The first Software Carpentry (SWC) workshop run solo by COMBINE was held recently. We were quite pleased with how it went it, and feedback seems to agree.

Just how much agreement there is beween our opinion on how it went and the participant feedback could be a matter for debate, if it weren't for the excessive amount of feedback that we gathered.

This SWC workshop was a direct result of Bill Mills recent trip to Australia. He taught a face to face instructor training course, and members of COMBINE from across Australian became instructors of Software Carpentry. It was little bit meta, learning how to be a SWC instructor during a SWC-style workshop, and sure enough, post it notes and the usual pedagogical techniques of short exercises and participant interactions were on show.

One thing that was new to me was a secondary use for the post it notes - requiring feedback on both things that went well during the day, and things that could be improved. After re-reading the Lessons Learned article by Greg Wilson afterwards, there is a similar usage mentioned as "minute cards", with post its collated during breaks to gauge things that have been learnt or found confusing.

We decided to use the same technique that Bill had, asking for both kinds of feedback at the end of each day, which led to some interesting outcomes.

It's raining feedback


At the end of day 1, we had approximately 60 notes, two post it notes per person. We quickly looked at them as a team at the end of the day, and devised a few corrective actions where appropriate.
I decided to look at them in detail that evening. I'd opened the workshop with the Unix shell and so had some clue that the feedback on these post it notes would likely contain some comments on my own teaching style. They did.
There were two main issues that I had:
  1. I learnt that my habit of using clear constantly to clean up my demonstration terminal was counter productive; workshop participants quickly got lost. When I paused, a blank screen behind me did nothing to reinforce points, or let students ponder what I had written in the terminal.
  2. I'd also had the brilliant idea before I taught the class to alter my PS1 environment variable to match the SWC course materials, so my command prompt was simply:
    $
In my head it made sense. Don't confuse the students Andrew, make sure the prompt matches the materials Andrew.

Of course, the unintended consequence of this was that when I changed directory (as I frequently did during the session) and the participants missed it (or I had cleared my screen by then!), there was little indication I'd done so unless I was conscious of it and threw in a pwd.
    Rookie mistakes. These were two obvious items I can address next time; avoid using clear until there is a transition in the material (or even sneakily alias it to something like echo "----") and think of a useful PS1 with the current directory or similar.

    I was pleased with the feedback (both the good and improvements) otherwise, and was happy with the outcome from my first official experience teaching a Software Carpentry module.

    I wasn't entirely sure what we would actually do with the notes across the eight instructors who shared duties over the 3 days, apart from quick debriefs, however on a whim that evening I transcribed them all, in part because I've been trying to improve my typing to be > 2 fingers and I figured they'd have to be typed in at some point.
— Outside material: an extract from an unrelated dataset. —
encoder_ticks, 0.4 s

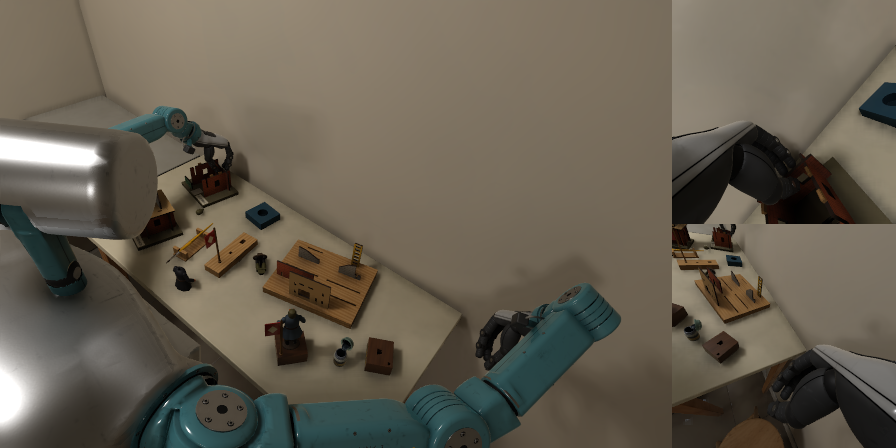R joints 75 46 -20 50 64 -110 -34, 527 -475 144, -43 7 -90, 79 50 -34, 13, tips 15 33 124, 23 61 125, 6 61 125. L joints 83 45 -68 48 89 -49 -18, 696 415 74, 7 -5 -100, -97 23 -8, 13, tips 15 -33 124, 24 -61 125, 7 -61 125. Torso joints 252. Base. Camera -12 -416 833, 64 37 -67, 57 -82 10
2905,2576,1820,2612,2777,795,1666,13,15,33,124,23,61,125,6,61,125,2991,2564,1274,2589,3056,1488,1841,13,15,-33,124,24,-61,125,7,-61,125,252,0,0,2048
    It didn't take too long.

    Feedback Clouds!

    Part way through Day 2, which was on R, I was sitting in the corner acting as a helper and browsed through the now CSV formatted file of comments.
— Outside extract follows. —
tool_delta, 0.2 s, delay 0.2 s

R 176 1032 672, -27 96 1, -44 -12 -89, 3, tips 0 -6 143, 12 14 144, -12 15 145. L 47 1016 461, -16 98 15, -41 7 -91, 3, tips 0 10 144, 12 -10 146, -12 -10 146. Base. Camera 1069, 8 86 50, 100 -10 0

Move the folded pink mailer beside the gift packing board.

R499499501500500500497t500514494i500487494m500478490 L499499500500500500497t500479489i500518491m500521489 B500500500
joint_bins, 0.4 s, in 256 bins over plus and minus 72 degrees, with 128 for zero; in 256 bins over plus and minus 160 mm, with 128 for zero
    I thought about the feedback, and how I'd found it valuable. It would be good to show the students that we actually read it, and valued it. I didn't want to just display the comments verbatim, or select just the good ones.
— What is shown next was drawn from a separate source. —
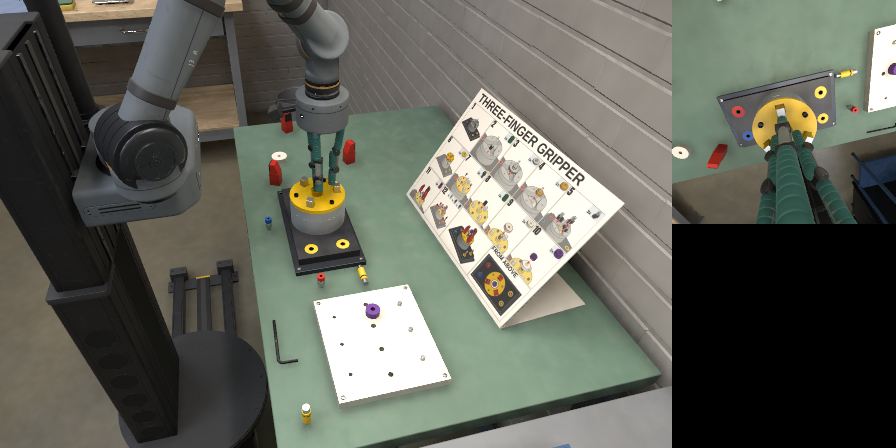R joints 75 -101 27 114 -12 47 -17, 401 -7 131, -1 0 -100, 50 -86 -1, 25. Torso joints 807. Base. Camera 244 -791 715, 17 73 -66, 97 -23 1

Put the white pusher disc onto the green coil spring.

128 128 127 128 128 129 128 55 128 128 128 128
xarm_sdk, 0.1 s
    The quick solution to this was to use a word cloud!

    Now I'm sure there are opinions on word clouds, but I'd been wanting to try one on some kind of toy data for a while; a simple word cloud could show the feedback in a de-identified manner, and show that we had valued it. Since I was in RStudio following the lesson along, I searched quickly: 'wordcloud' by Ian Fellows seemed to fit the bill.

    The instructors for that day were up to reading in data from a CSV, and as I looked at the R code an idea slowly crept up.

    Looking up at the screen, the R code being discussed was incidentally loading a CSV file at the time, and then it hit me: at the end of the day, I could show a word cloud of yesterday's feedback in RStudio and using concepts that had been taught that day.

    As a demonstration and way to reinforce a few concepts (e.g. using libraries, when you might want strings to be factors) I think it was a success.

    In R:


    library(tm)
    library(wordcloud)

    feedback <- read.table(
    file="swc_feedback_day1.csv",
    header=TRUE, sep=","
    )

    feedback$Day <- as.factor(feedback$Day)
    feedback$Comment <- as.character(feedback$Comment)

    wordcloud(feedback$Comment,colors=brewer.pal(6,"Dark2"),random.order=FALSE)



    The wordcloud package is quite simple to use. A couple of extra lines to remove some stop words (such as "the" featuring prominently above):


    feedback$Comment <- tolower(x = feedback$Comment)
    feedback_cleaned <- removeWords(feedback$Comment,words = stopwords())
    wordcloud(feedback_cleaned,colors=brewer.pal(6,"Dark2"),random.order=FALSE)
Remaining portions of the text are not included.